Photograph by Robert Nickelsberg, Getty Images
 ブルーベリーのさらなる健康効果が判明する一方、フルーツジュースについては懸念が強まっている。ハーバード大学の栄養学チームの最新研究により、果物をそのまま食べると糖尿病の発症リスクが低下するのに対し、フルーツジュースを飲むとかえって糖尿病リスクが上昇することが明らかになった。 25年間にわたって、18万人超を対象に行われた調査のデータを分析したところ、一部の果物、特にブルーベリーを食べていた人は、2型糖尿病の発症リスクが最大26%低かったと研究は報告している。

 調査では、ブドウまたはレーズン、プルーン、バナナ、カンタロープ(マスクメロンの一種)、リンゴまたはナシ、オレンジ、グレープフルーツ、ブルーベリー、イチゴ、核果(モモ、プラム、アンズ)について、それぞれ参加者の摂取状況を質問によって調べた。

 その結果、ブルーベリーが糖尿病リスクを軽減する効果が最も高く、その次がブドウとリンゴで、特に週3回以上食べていた場合に効果が高かったという。なお、ブルーベリーの1回の標準摂取量は半カップだ。

 そのほか、プルーン、ナシ、バナナ、グレープフルーツにも糖尿病リスクの軽減効果がみられたが、それ以外の果物に効果はなかった。

 この違いをもたらすのはポリフェノールだと、研究共著者で、ブリガム・アンド・ウィメンズ病院およびハーバード大学公衆衛生大学院の栄養学准教授であるチー・スン(Qi Sun)氏は述べる。植物由来の化合物ポリフェノールには、アントシアニン、クロロゲン酸、レスベラトロールなどの種類があり、いずれも強力な抗酸化作用をもつが、このポリフェノールの一部が体内でのグルコース(ブドウ糖)の処理を助けている可能性がある。ブルーベリー、ブドウ、リンゴは、いずれもこれらの有益なポリフェノールを豊富に含む。

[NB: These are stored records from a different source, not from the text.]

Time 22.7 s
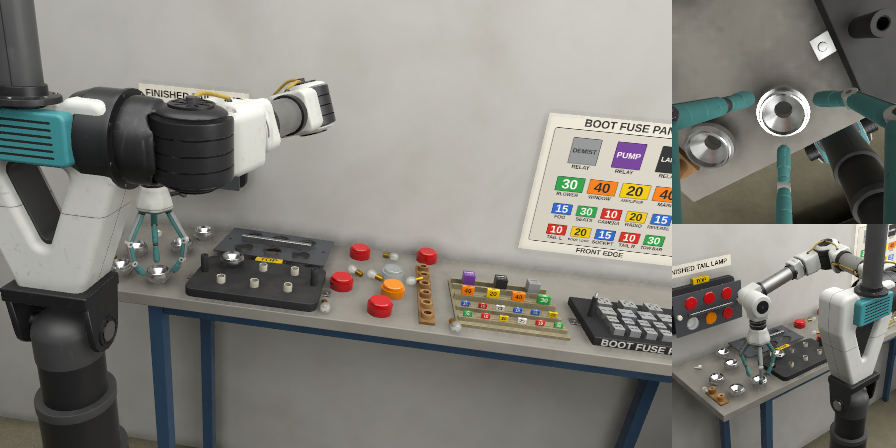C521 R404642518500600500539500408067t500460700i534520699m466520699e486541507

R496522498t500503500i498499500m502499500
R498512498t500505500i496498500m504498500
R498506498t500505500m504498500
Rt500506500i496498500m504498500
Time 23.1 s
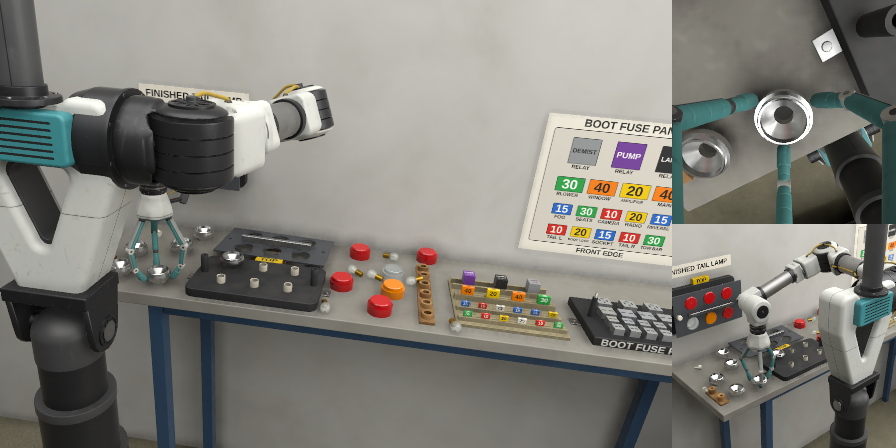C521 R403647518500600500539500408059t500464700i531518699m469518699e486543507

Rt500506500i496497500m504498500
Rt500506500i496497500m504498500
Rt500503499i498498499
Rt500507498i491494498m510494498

 スン氏らのチームが研究に用いたのは、長期的な「ナースヘルス研究」(Nurses' Health Study)の女性15万1209人分のデータだ。1976年から始まった同研究では、看護師の生活様式と健康状態を、質問票と医学的検査によって追跡している。これに加え、男性医療従事者に対する同様の調査で、1986~2008年に実施された「医療従事者フォローアップ研究」(Health Professionals Follow-up Study)から、男性3万6173人分のデータが用いられた。

◆ジュースは逆効果

 また今回の研究では、興味深い“逆効果”が明らかになった。リンゴやオレンジ、グレープフルーツなどのフルーツジュースを摂取しても、果物をそのまま食べるのと同様の健康効果を得られないばかりか、かえって糖尿病リスクが上昇するという結果が出たのだ。1日に1回以上ジュースを飲んでいた人は、飲んでいなかった人に比べて糖尿病の発症リスクが21%高かった。

 これにはいくつかの理由が考えられると、スン氏は述べる。「ジュースに加工される際に、一部のフィトケミカル(植物中の化学物質)と食物繊維が失われる」のに加え、液体は個体より速く吸収されるため、果物をそのまま食べるより、ジュースで飲むほうが「グルコースとインスリンの値に迅速かつ劇的な反応」を引き起こすという。

 調査の質問票には、参加者の摂取したジュースが低温殺菌処理をしたものか、あるいは加糖したものかまで尋ねる項目はなかったが、市販されているジュースの多くはこのような処理がなされている。

 大規模な疫学調査からその種の詳細なデータを得ることは難しいと、スン氏は述べる。「参加者は多くの場合、自分が通常飲んでいるジュースにどれほどの糖分が添加されているかを知らない。(しかし、)糖分を添加したジュースのほうが糖尿病リスクとの関連が強いであろうことは、当然誰しも想像がつく」。

 炭水化物の摂取量ばかりを気にするのでなく、食事で摂取する炭水化物の質にも注意しなければならないとスン氏は言う。すなわち、白パンなどの精製された炭水化物よりも全粒穀物を、加工されたジュースよりも生の果物を選んだほうが健康的だ。

 今回の研究は、8月29日付で「British Medical Journal」誌オンライン版に発表された。